Анджела смотрела на соседей и на Вито. Кивала. Улыбалась. Аплодировала. Как все. Франческа покосилась на нее. Ребенок или взрослый, часть единого целого. Одна из них.
14
Наконец, после многочисленных недоразумений и задержек пришли результаты теста ДНК. То, что перепачкало одежду Вито, была кровь, но не Терезы, а, как и уверял Вито с самого начала, кровь самого консьержа.
Выходит, все произошло в соответствии с его показаниями: он поранился утром в день исчезновения девочки, а на следующий день отнес рубаху в прачечную, потому что боялся карабинеров. Это казалось странным – и на самом деле оставались те, кто не верил в эту версию, – но, видимо, так оно и было.
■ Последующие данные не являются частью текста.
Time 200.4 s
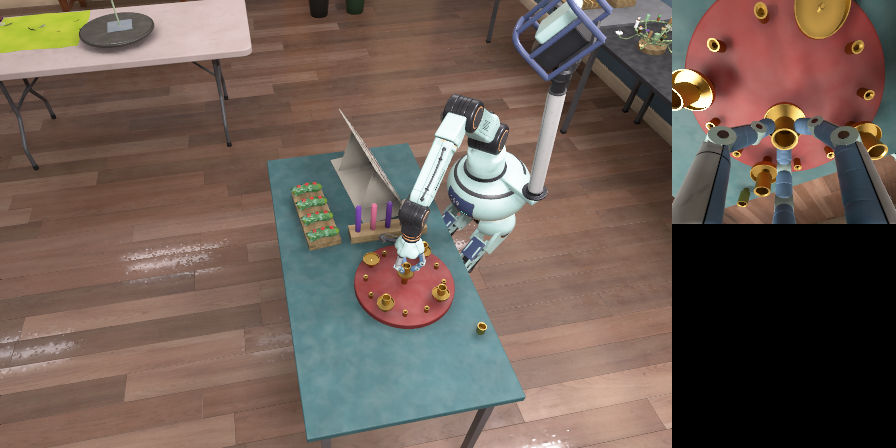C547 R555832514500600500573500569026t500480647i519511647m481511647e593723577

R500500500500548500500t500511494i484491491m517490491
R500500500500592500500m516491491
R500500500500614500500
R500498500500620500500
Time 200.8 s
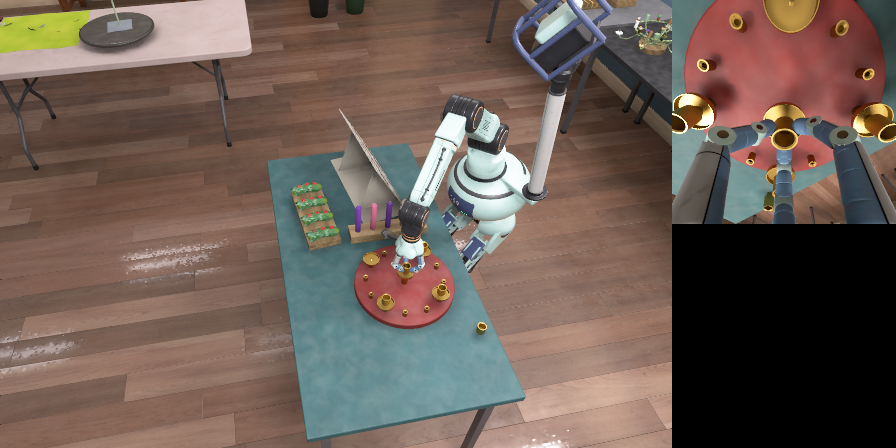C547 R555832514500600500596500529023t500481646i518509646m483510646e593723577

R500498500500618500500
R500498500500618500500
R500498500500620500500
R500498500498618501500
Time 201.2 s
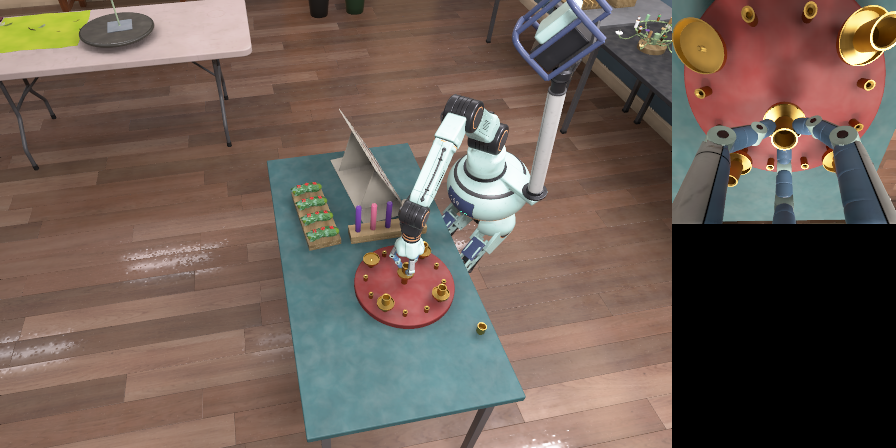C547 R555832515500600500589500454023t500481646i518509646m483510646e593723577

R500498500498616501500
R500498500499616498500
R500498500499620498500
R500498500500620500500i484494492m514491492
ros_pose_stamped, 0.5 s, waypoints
И это еще не все. Услышав от родителей, что Вито вернулся домой, сын семьи Сенигаллиа Марко – хилый на вид ребенок лет шести – залился слезами, когда шел на плавание с отцом:
– Я не хочу в тюрьму!
Его отец, стройный, загорелый, с рельефными мускулами, наклонился и обнял мальчика.
– Тебя не посадят в тюрьму, родной. Не волнуйся, – улыбнулся он. – Откуда у тебя такие ужасные мысли?
– Я не хочу в тюрьму! – ребенок кричал и пинался. Он бросился на землю.
Отец поднял его и осторожно усадил на скамейку у школы плавания.
– Что с тобой, Марко?
– Я взял мяч, – сказал он сквозь слезы.
– Какой мяч?
– Во… дворе.
– Не понимаю, родной. Перестань плакать и расскажи мне.
– В тот день… когда во дворе все кричали… – и он заплакал громче.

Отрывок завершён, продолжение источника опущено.